The Rue des Petits-Fosses starts from the former Rue des Bois, now the
Rue de la Grotte, and crosses the Rue du Tribunal. It is a winding lane,
slightly sloping and very gloomy. The passers-by are few; it is skirted
by long walls, wretched-looking houses, with mournful facades in which
never a window opens. All its gaiety consists in an occasional tree in a
courtyard.
"Here we are," at last said the doctor.
At the part where he had halted, the street contracted, becoming very
narrow, and the house faced the high, grey wall of a barn. Raising their
heads, both men looked up at the little dwelling, which seemed quite
lifeless, with its narrow casements and its coarse, violet pargeting,
displaying the shameful ugliness of poverty. The entrance passage down
below was quite black; an old light iron gate was all that closed it; and
there was a step to mount, which in rainy weather was immersed in the
water of the gutter.
"Go in, my friend, go in," said the doctor. "You have only to push the
gate."
The passage was long, and Pierre kept on feeling the damp wall with his
hand, for fear of making a false step. It seemed to him as if he were
descending into a cellar, in deep obscurity, and he could feel a slippery
soil impregnated with water beneath his feet. Then at the end, in
obedience to the doctor's direction, he turned to the right.
"Stoop, or you may hurt yourself," said M. Chassaigne; "the door is very
low. There, here we are."
The door of the room, like the gate in the street, stood wide open, as if
the place had been carelessly abandoned; and Pierre, who had stopped in
the middle of the chamber, hesitating, his eyes still full of the bright
daylight outside, could distinguish absolutely nothing. He had fallen
into complete darkness, and felt an icy chill about the shoulders similar
to the sensation that might be caused by a wet towel.
But, little by little, his eyes became accustomed to the dimness.

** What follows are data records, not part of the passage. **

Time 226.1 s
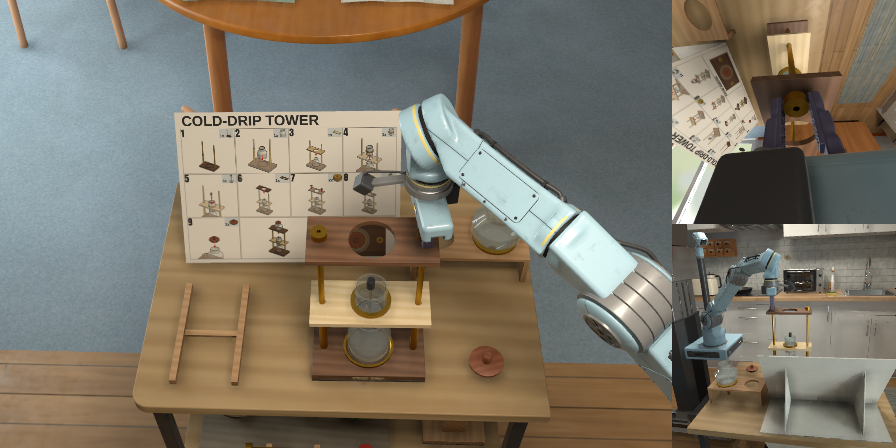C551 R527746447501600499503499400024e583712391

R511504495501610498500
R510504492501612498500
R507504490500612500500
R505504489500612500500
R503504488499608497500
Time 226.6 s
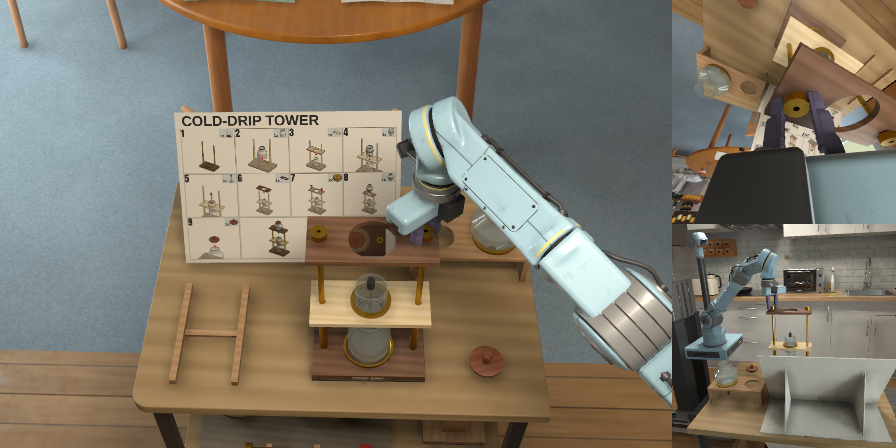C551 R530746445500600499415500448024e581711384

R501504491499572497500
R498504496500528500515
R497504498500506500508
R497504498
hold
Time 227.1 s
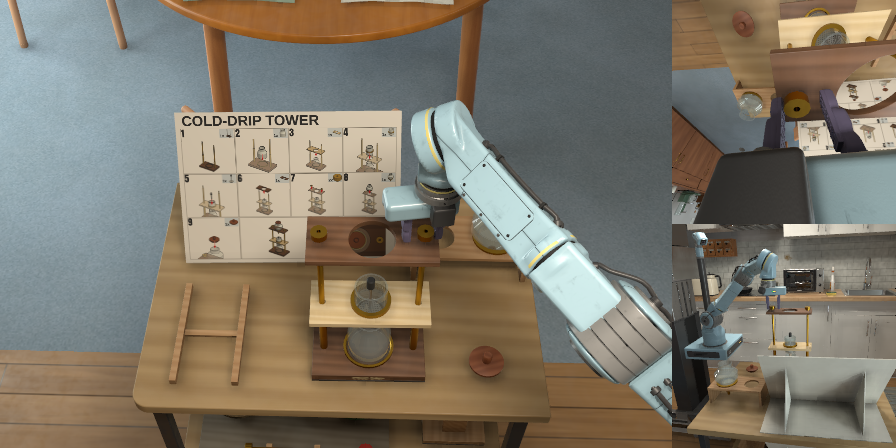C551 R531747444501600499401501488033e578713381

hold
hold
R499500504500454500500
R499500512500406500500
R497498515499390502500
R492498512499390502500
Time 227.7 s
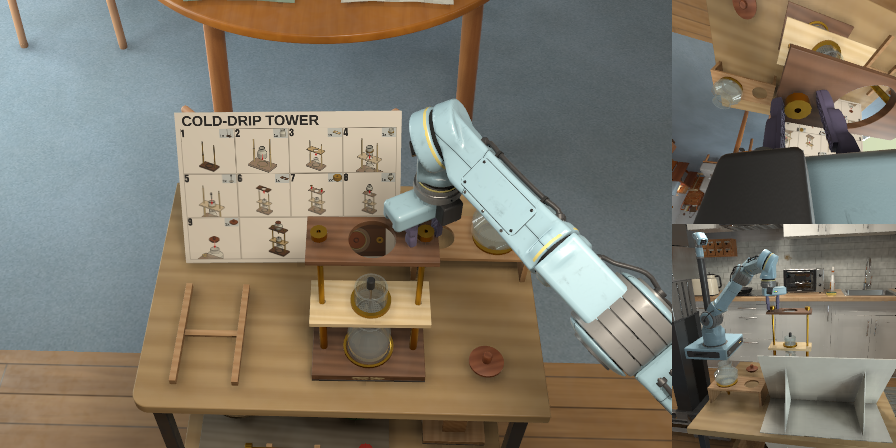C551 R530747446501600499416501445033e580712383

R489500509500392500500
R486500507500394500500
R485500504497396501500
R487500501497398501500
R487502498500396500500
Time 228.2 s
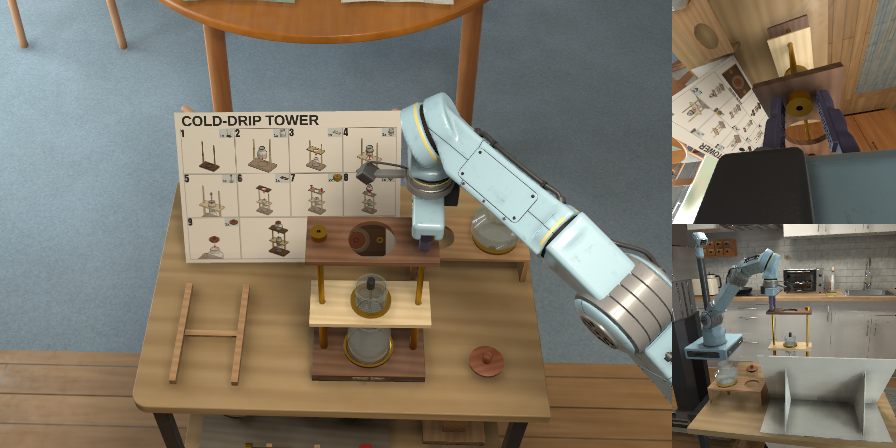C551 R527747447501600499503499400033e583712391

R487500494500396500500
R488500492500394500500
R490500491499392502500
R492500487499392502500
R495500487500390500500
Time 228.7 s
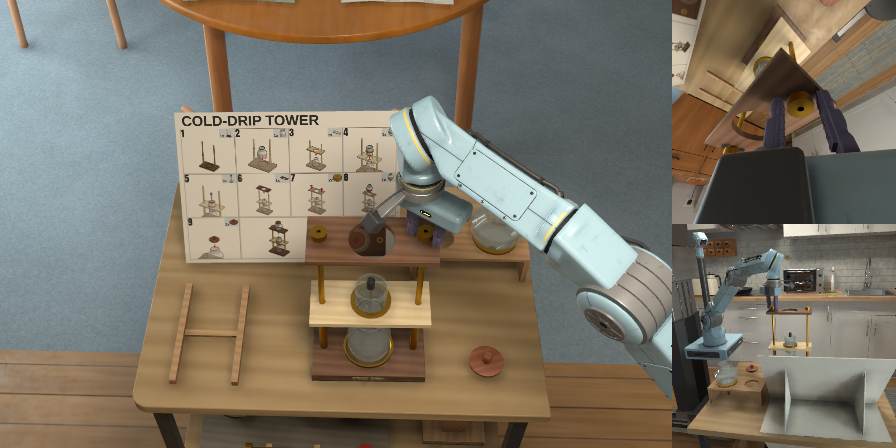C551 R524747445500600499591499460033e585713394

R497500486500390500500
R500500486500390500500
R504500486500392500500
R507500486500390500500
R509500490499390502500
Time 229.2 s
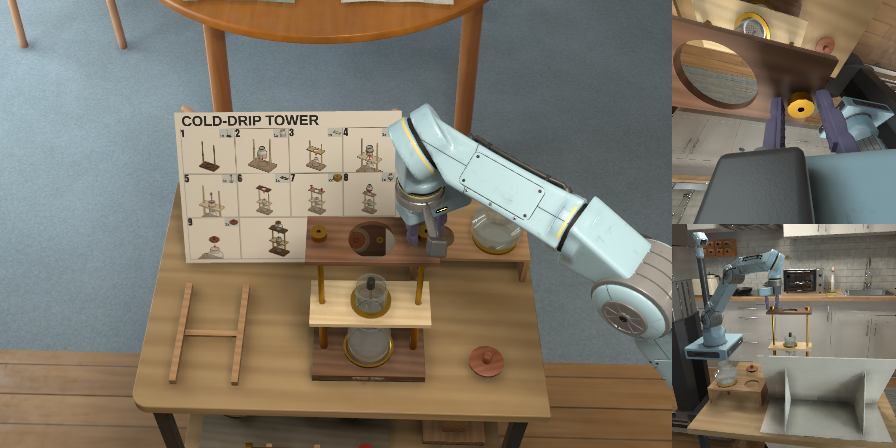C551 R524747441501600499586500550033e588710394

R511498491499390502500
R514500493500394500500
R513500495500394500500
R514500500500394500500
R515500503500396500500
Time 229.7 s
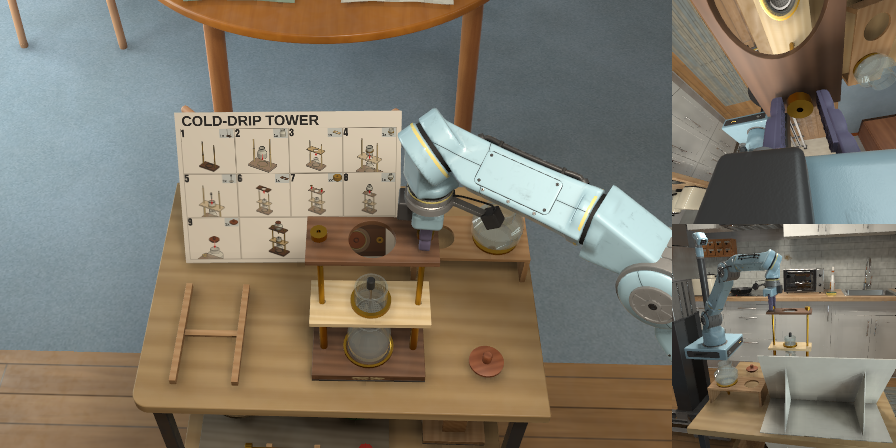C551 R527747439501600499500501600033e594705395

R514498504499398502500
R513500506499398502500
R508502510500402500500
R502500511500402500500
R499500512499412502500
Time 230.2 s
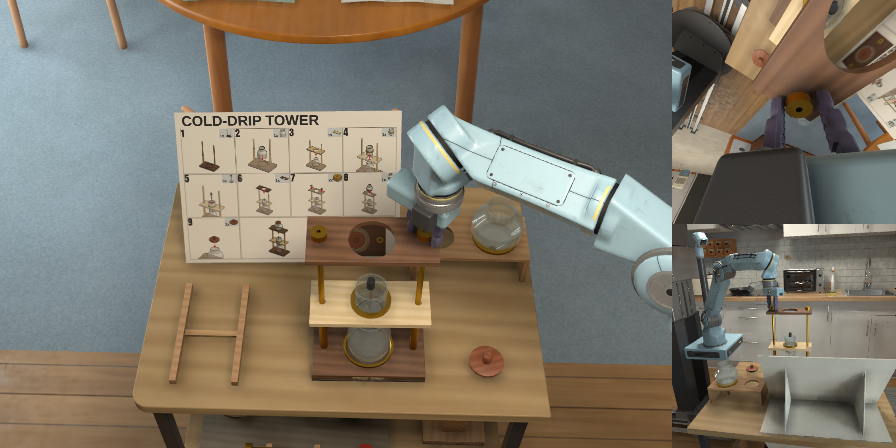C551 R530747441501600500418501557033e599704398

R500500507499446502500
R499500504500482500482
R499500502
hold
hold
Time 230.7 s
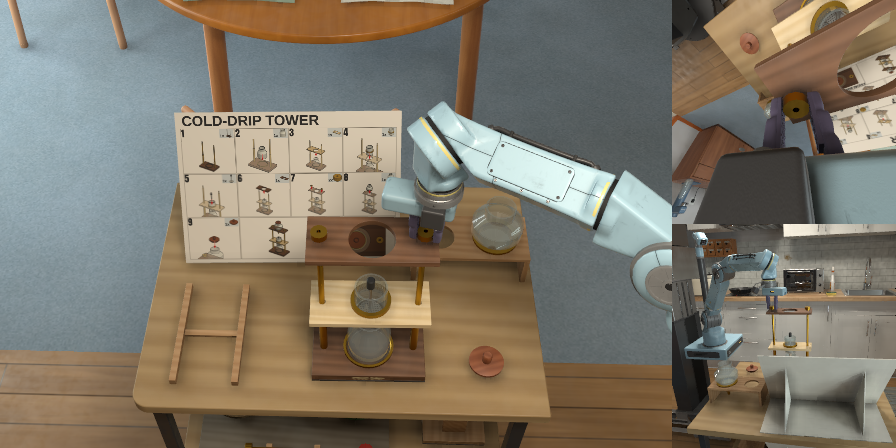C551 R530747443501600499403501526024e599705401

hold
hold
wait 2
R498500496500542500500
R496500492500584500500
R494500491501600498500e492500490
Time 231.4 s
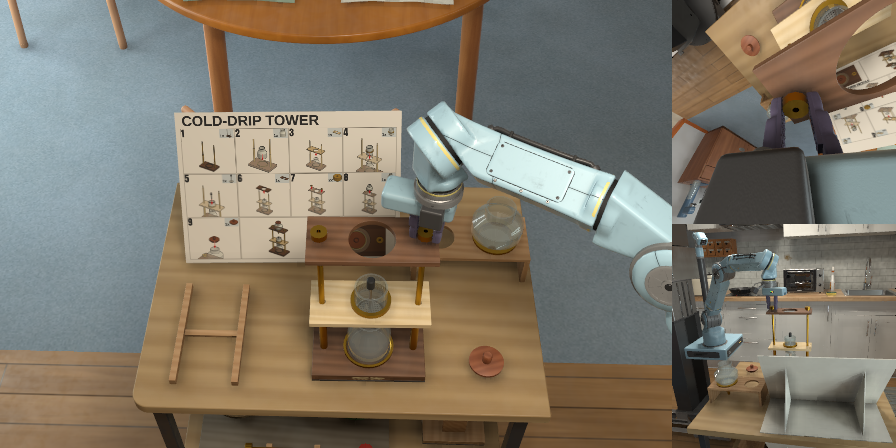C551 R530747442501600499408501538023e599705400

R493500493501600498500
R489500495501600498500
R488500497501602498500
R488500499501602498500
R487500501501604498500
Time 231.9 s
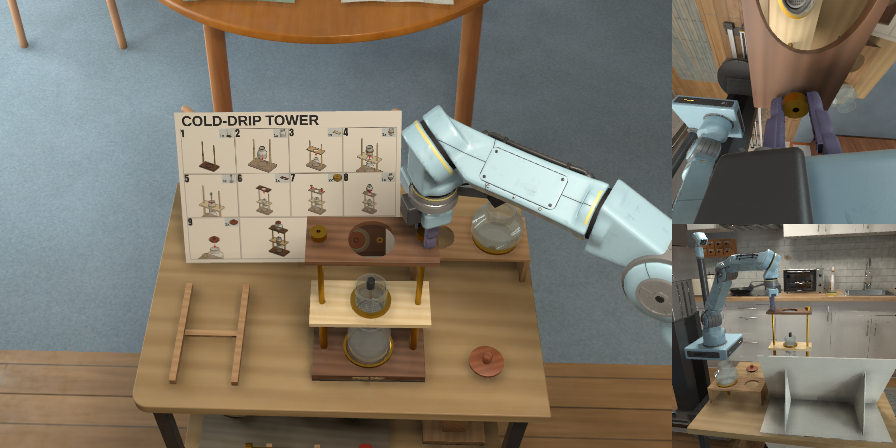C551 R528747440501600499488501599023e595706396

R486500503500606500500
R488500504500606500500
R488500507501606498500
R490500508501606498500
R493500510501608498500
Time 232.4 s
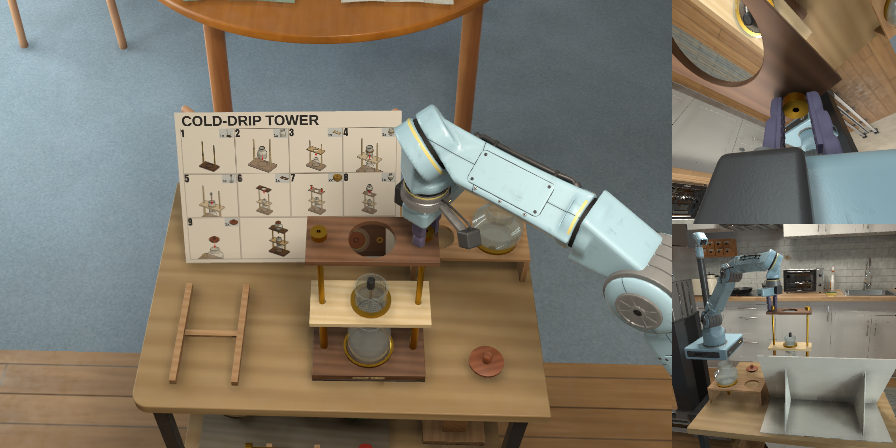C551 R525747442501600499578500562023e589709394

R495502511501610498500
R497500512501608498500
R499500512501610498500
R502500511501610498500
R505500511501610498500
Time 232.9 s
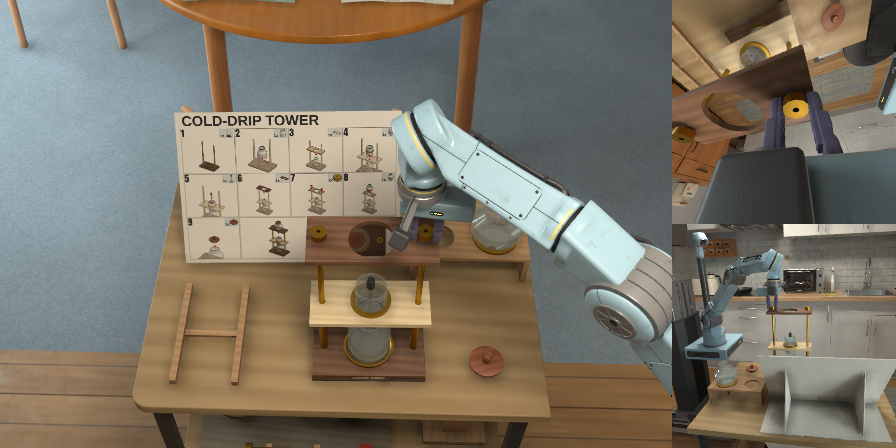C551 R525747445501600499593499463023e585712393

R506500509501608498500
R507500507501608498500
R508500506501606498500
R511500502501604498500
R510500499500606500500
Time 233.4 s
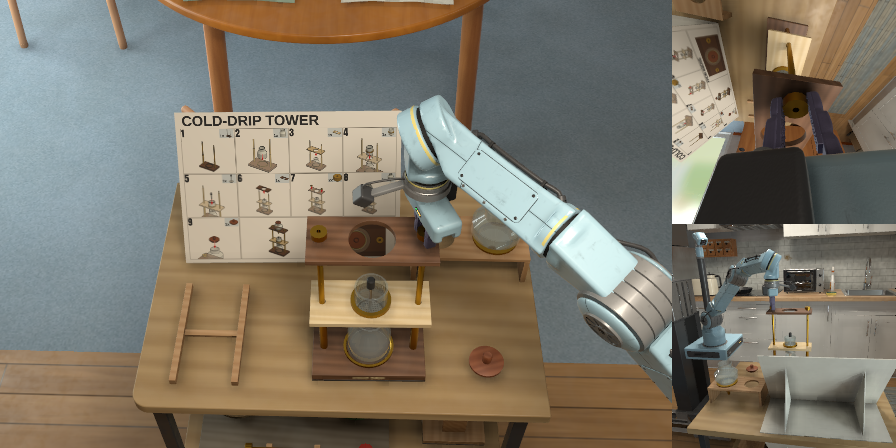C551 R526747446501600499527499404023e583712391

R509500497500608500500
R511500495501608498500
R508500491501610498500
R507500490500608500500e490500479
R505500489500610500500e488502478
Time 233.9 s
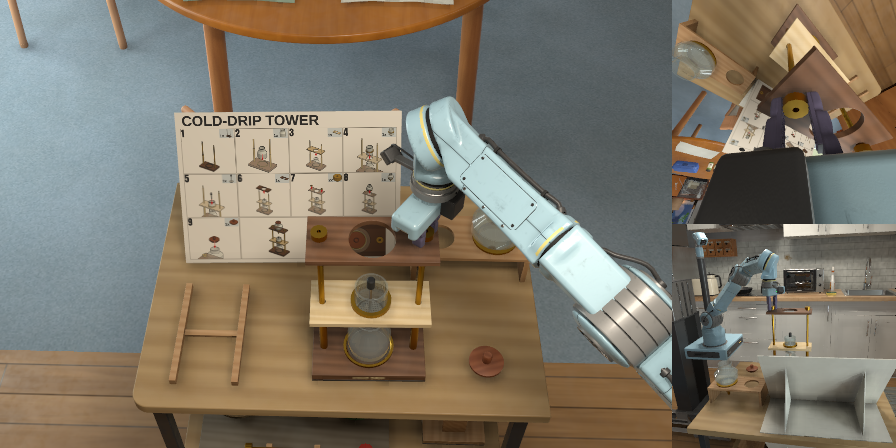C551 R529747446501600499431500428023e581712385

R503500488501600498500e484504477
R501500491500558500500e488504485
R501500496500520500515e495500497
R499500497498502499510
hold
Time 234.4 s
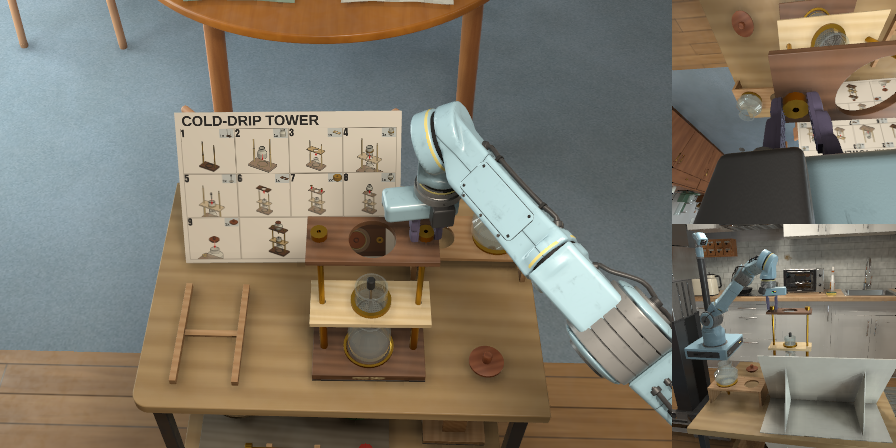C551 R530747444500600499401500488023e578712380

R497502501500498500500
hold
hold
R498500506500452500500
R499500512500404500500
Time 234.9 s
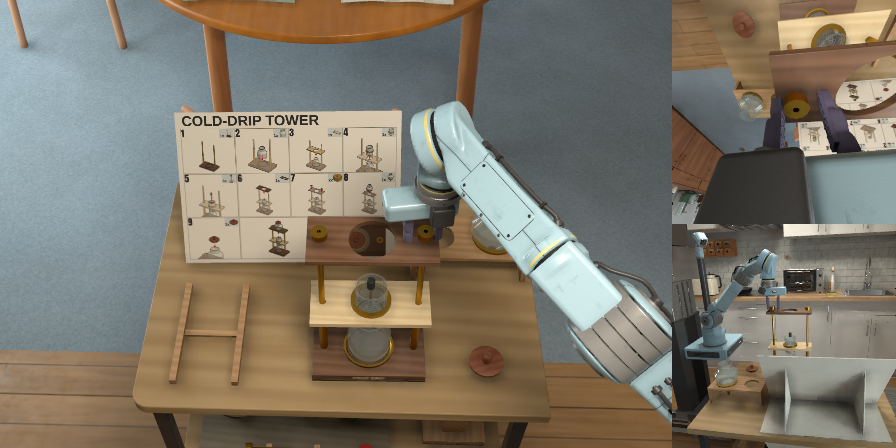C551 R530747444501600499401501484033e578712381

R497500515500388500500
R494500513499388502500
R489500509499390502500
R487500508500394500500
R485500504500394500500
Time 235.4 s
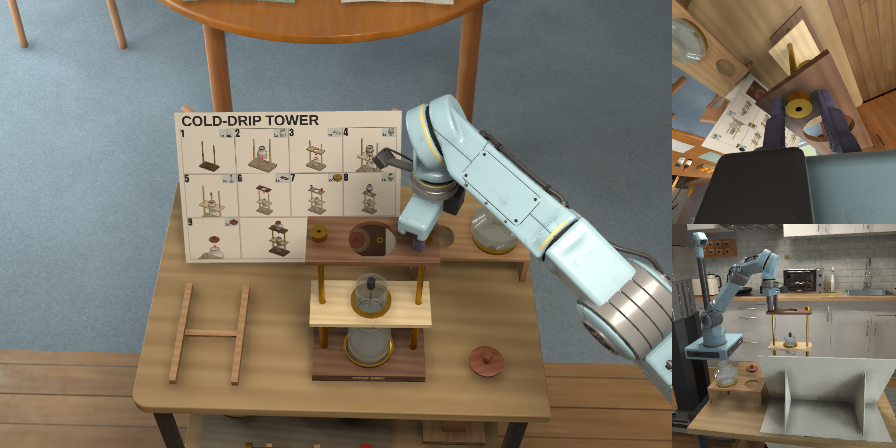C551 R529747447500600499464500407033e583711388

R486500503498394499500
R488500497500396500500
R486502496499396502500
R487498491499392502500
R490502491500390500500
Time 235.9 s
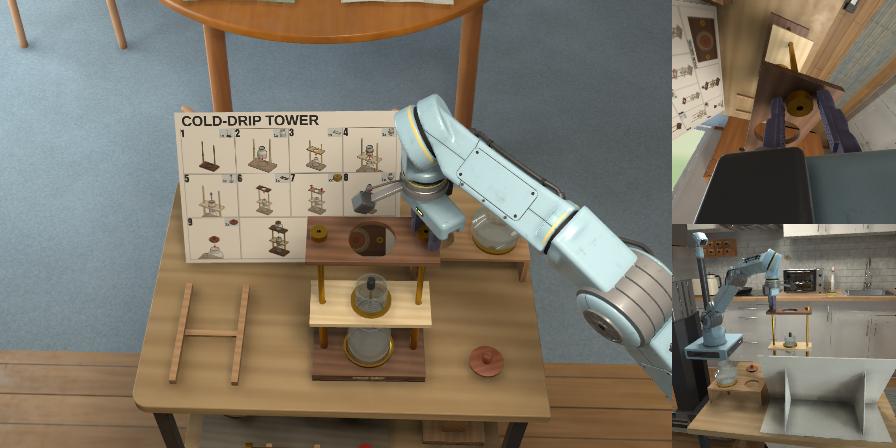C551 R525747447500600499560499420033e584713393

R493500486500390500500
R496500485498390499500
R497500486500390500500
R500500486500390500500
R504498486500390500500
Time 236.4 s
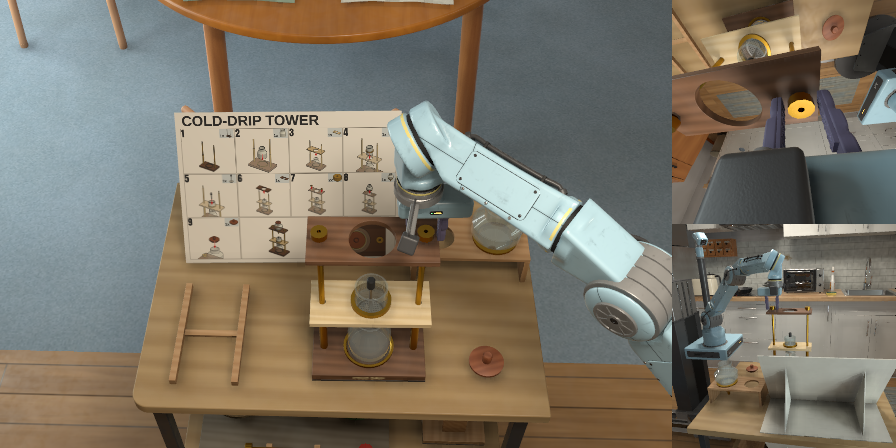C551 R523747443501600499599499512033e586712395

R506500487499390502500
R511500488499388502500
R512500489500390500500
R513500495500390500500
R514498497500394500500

Two
windows of unequal size opened on to a narrow, interior courtyard, where
only a greenish light descended, as at the bottom of a well; and to read
there, in the middle of the day, it would be necessary to have a candle.
Measuring about fifteen feet by twelve, the room was flagged with large
uneven stones; while the principal beam and the rafters of the roof,
which were visible, had darkened with time and assumed a dirty, sooty
hue. Opposite the door was the chimney, a miserable plaster chimney, with
a mantelpiece formed of a rotten old plank. There was a sink between this
chimney and one of the windows. The walls, with their decaying,
damp-stained plaster falling off by bits, were full of cracks, and
turning a dirty black like the ceiling. There was no longer any furniture
there; the room seemed abandoned; you could only catch a glimpse of some
confused, strange objects, unrecognisable in the heavy obscurity that
hung about the corners.
After a spell of silence, the doctor exclaimed "Yes, this is the room;
all came from here. Nothing has been changed, with the exception that the
furniture has gone. I have tried to picture how it was placed: the beds
certainly stood against this wall, opposite the windows; there must have
been three of them at least, for the Soubirouses were seven--the father,
mother, two boys, and three girls. Think of that! Three beds filling this
room! Seven persons living in this small space! All of them buried alive,
without air, without light, almost without bread! What frightful misery!